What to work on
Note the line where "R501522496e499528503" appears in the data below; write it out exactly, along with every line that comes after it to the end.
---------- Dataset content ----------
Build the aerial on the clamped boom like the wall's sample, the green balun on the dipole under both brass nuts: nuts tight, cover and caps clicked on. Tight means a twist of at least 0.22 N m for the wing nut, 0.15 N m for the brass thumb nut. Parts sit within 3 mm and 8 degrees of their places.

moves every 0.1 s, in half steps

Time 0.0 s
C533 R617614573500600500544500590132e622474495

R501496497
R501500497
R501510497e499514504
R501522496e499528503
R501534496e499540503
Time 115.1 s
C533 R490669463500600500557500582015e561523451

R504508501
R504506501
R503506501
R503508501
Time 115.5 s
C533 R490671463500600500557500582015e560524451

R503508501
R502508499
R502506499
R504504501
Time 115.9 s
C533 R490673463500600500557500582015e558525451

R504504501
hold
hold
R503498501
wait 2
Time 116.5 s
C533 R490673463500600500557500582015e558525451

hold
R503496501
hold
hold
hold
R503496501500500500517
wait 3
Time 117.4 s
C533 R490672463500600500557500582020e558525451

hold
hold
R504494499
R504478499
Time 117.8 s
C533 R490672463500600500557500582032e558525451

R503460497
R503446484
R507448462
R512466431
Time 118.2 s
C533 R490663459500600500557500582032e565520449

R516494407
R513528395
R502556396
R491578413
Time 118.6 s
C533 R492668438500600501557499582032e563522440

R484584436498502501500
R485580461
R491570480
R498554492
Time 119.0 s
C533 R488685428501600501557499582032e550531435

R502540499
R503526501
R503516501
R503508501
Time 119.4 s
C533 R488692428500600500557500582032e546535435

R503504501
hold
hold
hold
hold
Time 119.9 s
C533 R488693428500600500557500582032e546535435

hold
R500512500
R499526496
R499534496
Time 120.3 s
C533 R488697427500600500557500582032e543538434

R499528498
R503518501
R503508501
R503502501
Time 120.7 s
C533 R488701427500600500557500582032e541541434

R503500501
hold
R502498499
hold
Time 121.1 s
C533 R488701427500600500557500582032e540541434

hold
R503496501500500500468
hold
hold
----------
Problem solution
R501522496e499528503
R501534496e499540503
Time 115.1 s
C533 R490669463500600500557500582015e561523451

R504508501
R504506501
R503506501
R503508501
Time 115.5 s
C533 R490671463500600500557500582015e560524451

R503508501
R502508499
R502506499
R504504501
Time 115.9 s
C533 R490673463500600500557500582015e558525451

R504504501
hold
hold
R503498501
wait 2
Time 116.5 s
C533 R490673463500600500557500582015e558525451

hold
R503496501
hold
hold
hold
R503496501500500500517
wait 3
Time 117.4 s
C533 R490672463500600500557500582020e558525451

hold
hold
R504494499
R504478499
Time 117.8 s
C533 R490672463500600500557500582032e558525451

R503460497
R503446484
R507448462
R512466431
Time 118.2 s
C533 R490663459500600500557500582032e565520449

R516494407
R513528395
R502556396
R491578413
Time 118.6 s
C533 R492668438500600501557499582032e563522440

R484584436498502501500
R485580461
R491570480
R498554492
Time 119.0 s
C533 R488685428501600501557499582032e550531435

R502540499
R503526501
R503516501
R503508501
Time 119.4 s
C533 R488692428500600500557500582032e546535435

R503504501
hold
hold
hold
hold
Time 119.9 s
C533 R488693428500600500557500582032e546535435

hold
R500512500
R499526496
R499534496
Time 120.3 s
C533 R488697427500600500557500582032e543538434

R499528498
R503518501
R503508501
R503502501
Time 120.7 s
C533 R488701427500600500557500582032e541541434

R503500501
hold
R502498499
hold
Time 121.1 s
C533 R488701427500600500557500582032e540541434

hold
R503496501500500500468
hold
hold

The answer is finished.